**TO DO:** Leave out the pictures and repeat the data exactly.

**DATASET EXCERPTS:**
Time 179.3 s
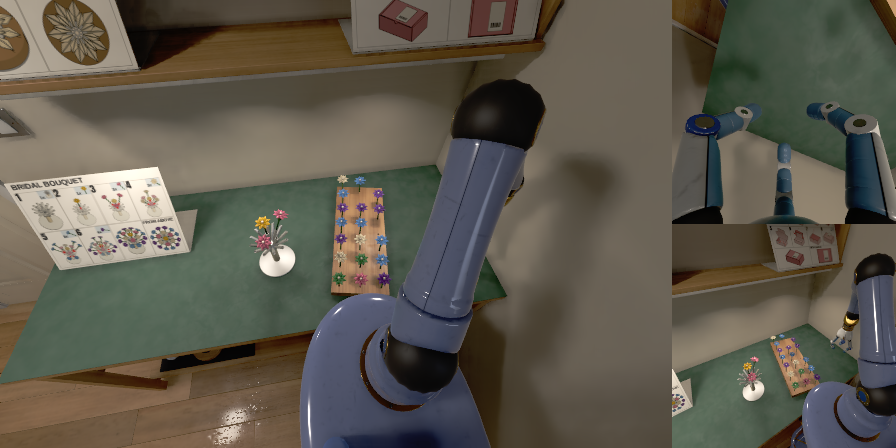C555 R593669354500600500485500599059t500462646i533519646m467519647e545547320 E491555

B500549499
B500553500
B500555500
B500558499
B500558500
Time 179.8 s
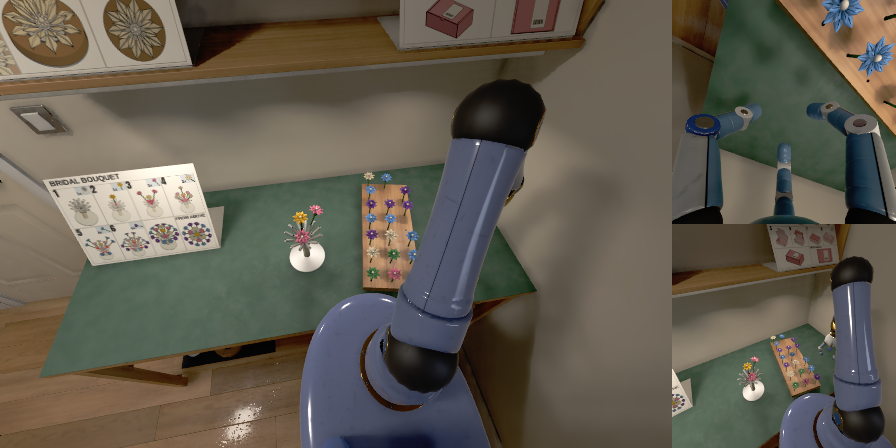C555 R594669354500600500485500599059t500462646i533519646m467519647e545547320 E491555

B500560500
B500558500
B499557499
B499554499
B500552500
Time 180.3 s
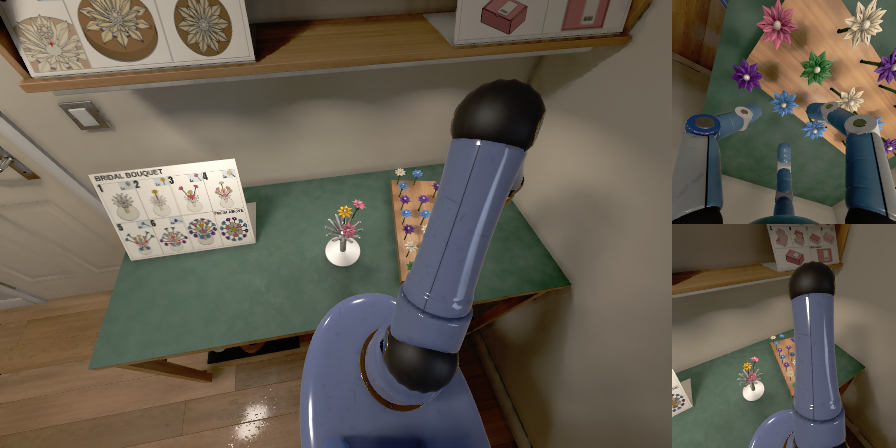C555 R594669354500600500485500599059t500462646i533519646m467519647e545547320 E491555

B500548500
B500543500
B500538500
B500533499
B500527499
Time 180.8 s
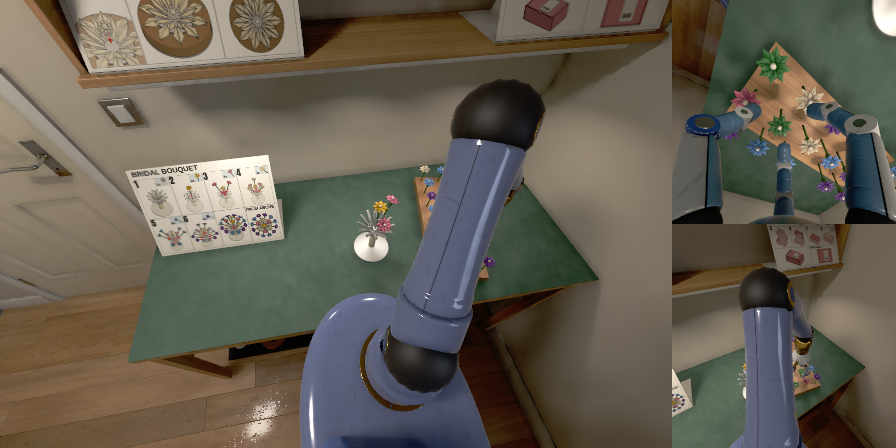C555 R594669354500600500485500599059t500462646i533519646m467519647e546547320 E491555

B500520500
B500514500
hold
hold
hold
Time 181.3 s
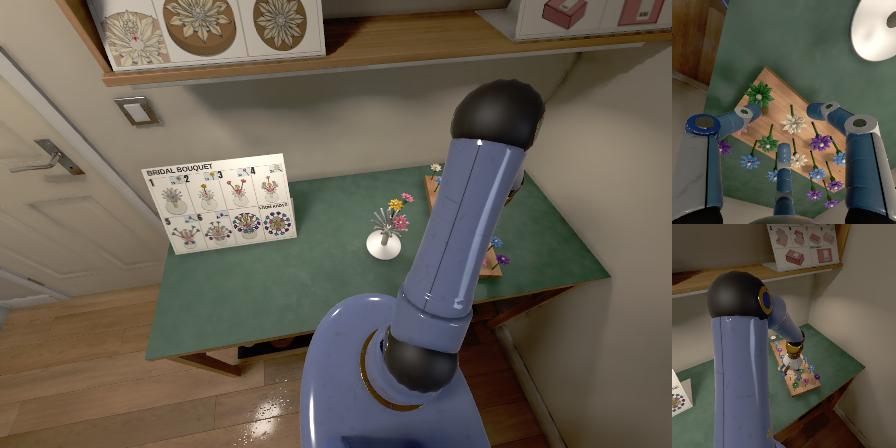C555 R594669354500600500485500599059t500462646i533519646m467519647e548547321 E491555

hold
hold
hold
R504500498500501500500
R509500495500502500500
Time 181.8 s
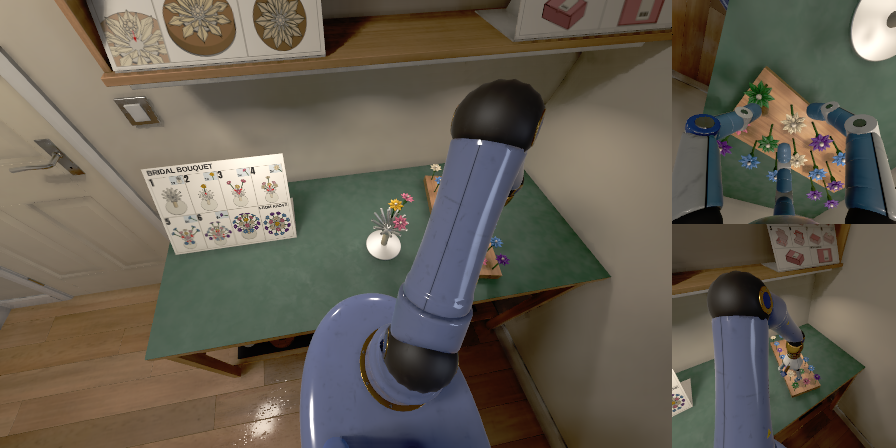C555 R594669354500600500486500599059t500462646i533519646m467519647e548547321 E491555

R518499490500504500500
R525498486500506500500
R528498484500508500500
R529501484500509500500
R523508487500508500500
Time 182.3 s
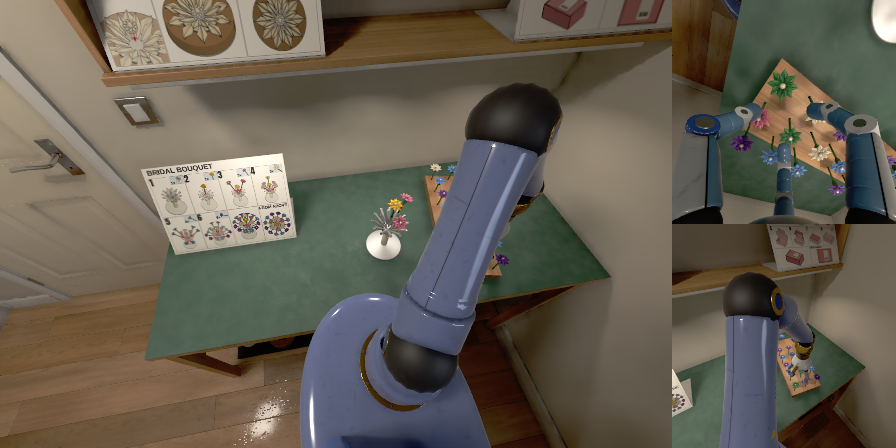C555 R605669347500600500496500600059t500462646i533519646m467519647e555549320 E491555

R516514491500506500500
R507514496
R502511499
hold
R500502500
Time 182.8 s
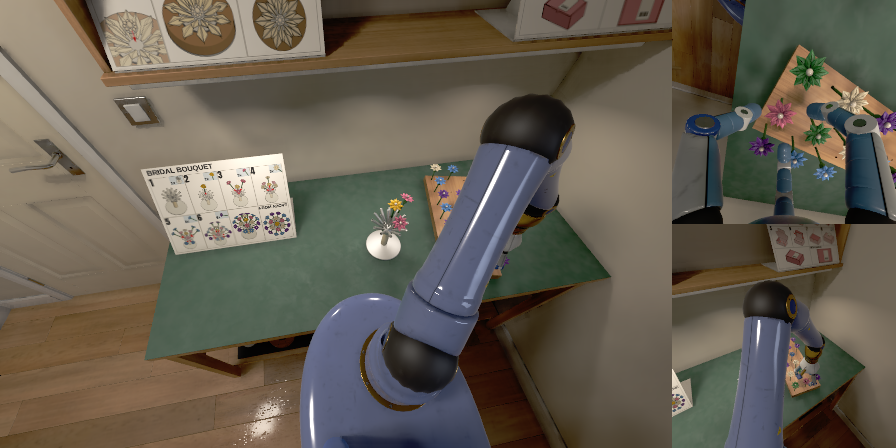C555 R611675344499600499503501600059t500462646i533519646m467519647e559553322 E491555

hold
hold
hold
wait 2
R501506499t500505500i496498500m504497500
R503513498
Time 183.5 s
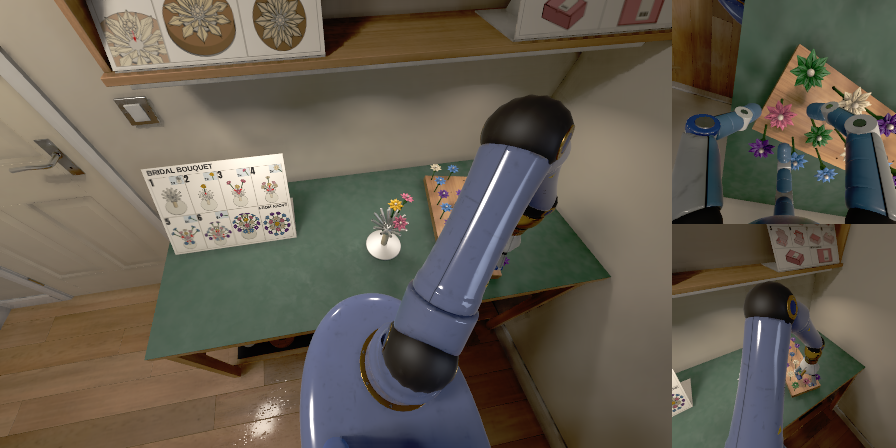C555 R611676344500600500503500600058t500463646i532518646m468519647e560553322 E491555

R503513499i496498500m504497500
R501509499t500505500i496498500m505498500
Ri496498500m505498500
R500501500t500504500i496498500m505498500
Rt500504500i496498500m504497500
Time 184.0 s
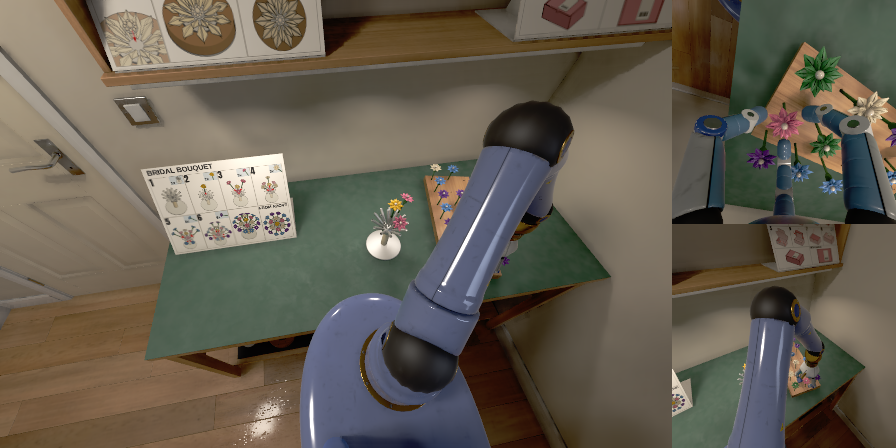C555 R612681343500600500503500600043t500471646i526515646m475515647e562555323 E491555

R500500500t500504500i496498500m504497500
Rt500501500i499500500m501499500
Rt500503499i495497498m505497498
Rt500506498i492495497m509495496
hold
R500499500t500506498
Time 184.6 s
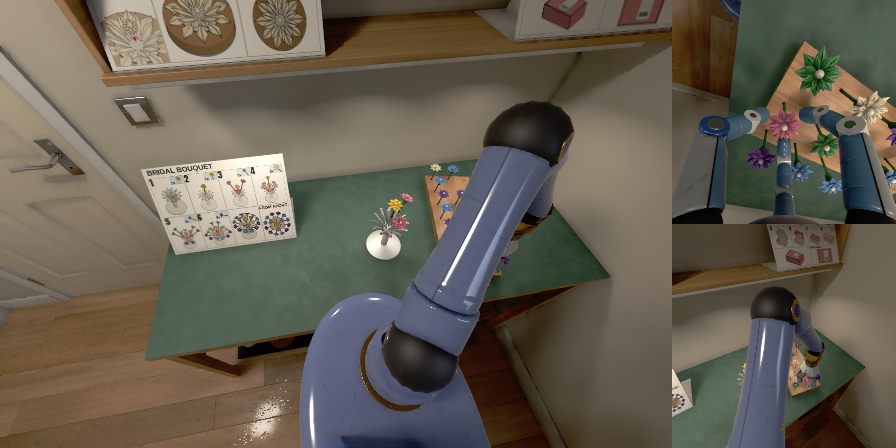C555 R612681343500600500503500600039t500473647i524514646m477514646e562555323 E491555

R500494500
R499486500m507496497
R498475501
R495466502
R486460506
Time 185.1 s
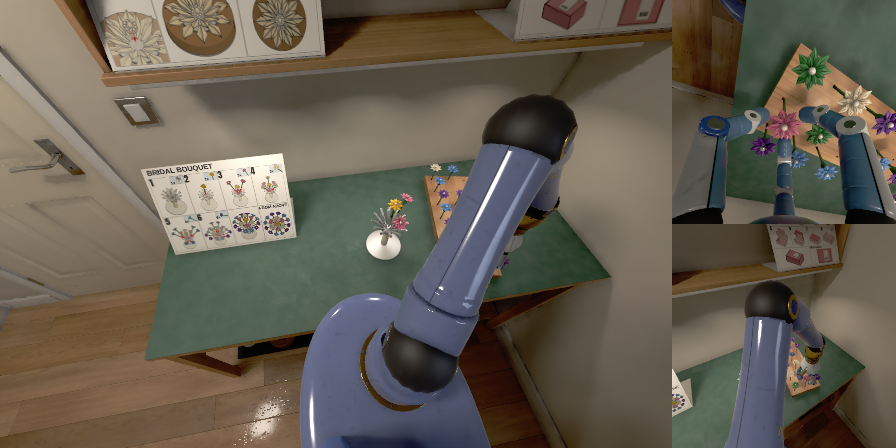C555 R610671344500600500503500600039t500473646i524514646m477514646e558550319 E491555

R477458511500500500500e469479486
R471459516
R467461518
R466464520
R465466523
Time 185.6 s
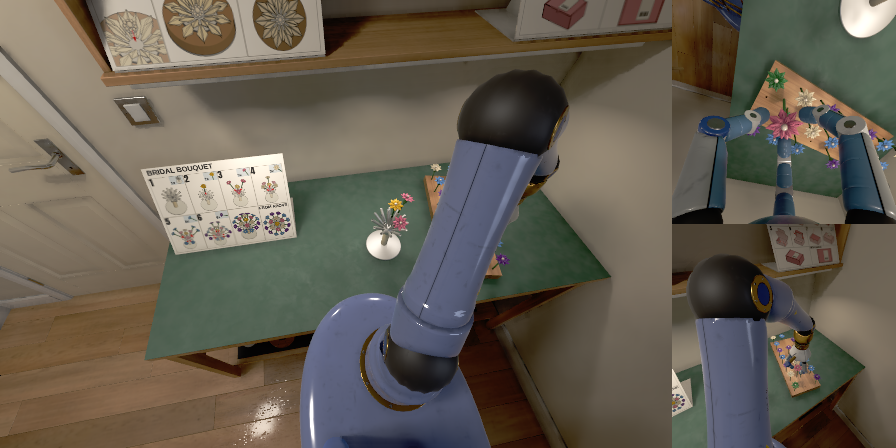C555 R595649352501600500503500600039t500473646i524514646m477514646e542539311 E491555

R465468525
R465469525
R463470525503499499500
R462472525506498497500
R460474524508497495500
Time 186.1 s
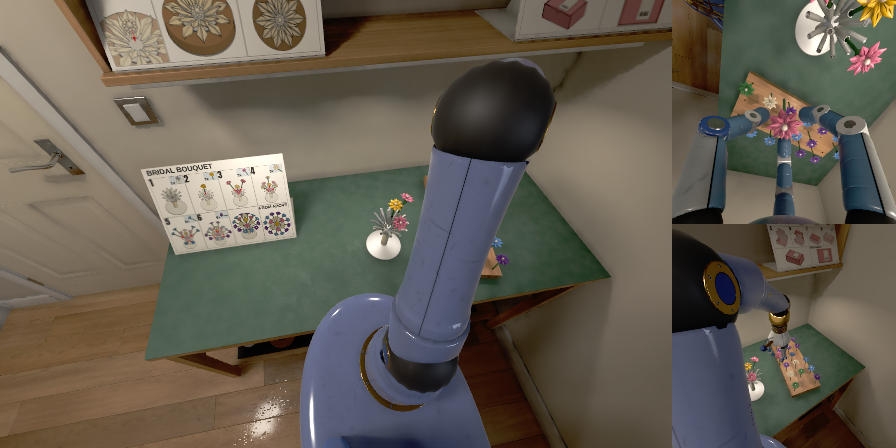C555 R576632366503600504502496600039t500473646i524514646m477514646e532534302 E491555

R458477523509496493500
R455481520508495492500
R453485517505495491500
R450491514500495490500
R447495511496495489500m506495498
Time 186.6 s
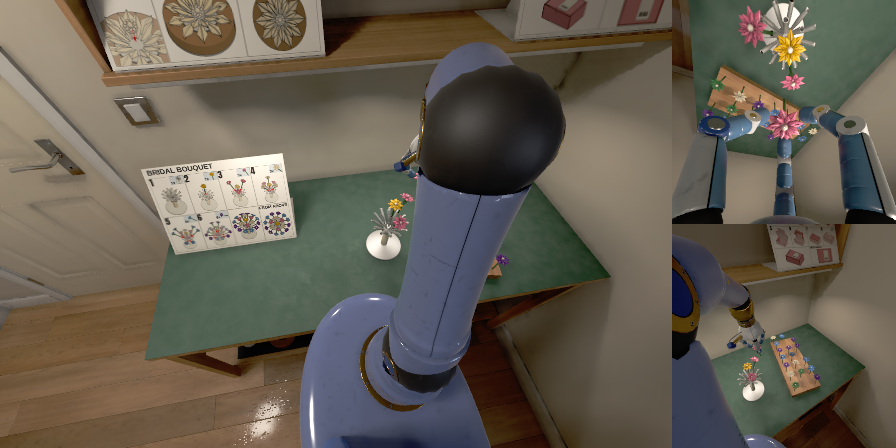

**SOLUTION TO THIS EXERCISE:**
Time 179.3 s
C555 R593669354500600500485500599059t500462646i533519646m467519647e545547320 E491555

B500549499
B500553500
B500555500
B500558499
B500558500
Time 179.8 s
C555 R594669354500600500485500599059t500462646i533519646m467519647e545547320 E491555

B500560500
B500558500
B499557499
B499554499
B500552500
Time 180.3 s
C555 R594669354500600500485500599059t500462646i533519646m467519647e545547320 E491555

B500548500
B500543500
B500538500
B500533499
B500527499
Time 180.8 s
C555 R594669354500600500485500599059t500462646i533519646m467519647e546547320 E491555

B500520500
B500514500
hold
hold
hold
Time 181.3 s
C555 R594669354500600500485500599059t500462646i533519646m467519647e548547321 E491555

hold
hold
hold
R504500498500501500500
R509500495500502500500
Time 181.8 s
C555 R594669354500600500486500599059t500462646i533519646m467519647e548547321 E491555

R518499490500504500500
R525498486500506500500
R528498484500508500500
R529501484500509500500
R523508487500508500500
Time 182.3 s
C555 R605669347500600500496500600059t500462646i533519646m467519647e555549320 E491555

R516514491500506500500
R507514496
R502511499
hold
R500502500
Time 182.8 s
C555 R611675344499600499503501600059t500462646i533519646m467519647e559553322 E491555

hold
hold
hold
wait 2
R501506499t500505500i496498500m504497500
R503513498
Time 183.5 s
C555 R611676344500600500503500600058t500463646i532518646m468519647e560553322 E491555

R503513499i496498500m504497500
R501509499t500505500i496498500m505498500
Ri496498500m505498500
R500501500t500504500i496498500m505498500
Rt500504500i496498500m504497500
Time 184.0 s
C555 R612681343500600500503500600043t500471646i526515646m475515647e562555323 E491555

R500500500t500504500i496498500m504497500
Rt500501500i499500500m501499500
Rt500503499i495497498m505497498
Rt500506498i492495497m509495496
hold
R500499500t500506498
Time 184.6 s
C555 R612681343500600500503500600039t500473647i524514646m477514646e562555323 E491555

R500494500
R499486500m507496497
R498475501
R495466502
R486460506
Time 185.1 s
C555 R610671344500600500503500600039t500473646i524514646m477514646e558550319 E491555

R477458511500500500500e469479486
R471459516
R467461518
R466464520
R465466523
Time 185.6 s
C555 R595649352501600500503500600039t500473646i524514646m477514646e542539311 E491555

R465468525
R465469525
R463470525503499499500
R462472525506498497500
R460474524508497495500
Time 186.1 s
C555 R576632366503600504502496600039t500473646i524514646m477514646e532534302 E491555

R458477523509496493500
R455481520508495492500
R453485517505495491500
R450491514500495490500
R447495511496495489500m506495498
Time 186.6 s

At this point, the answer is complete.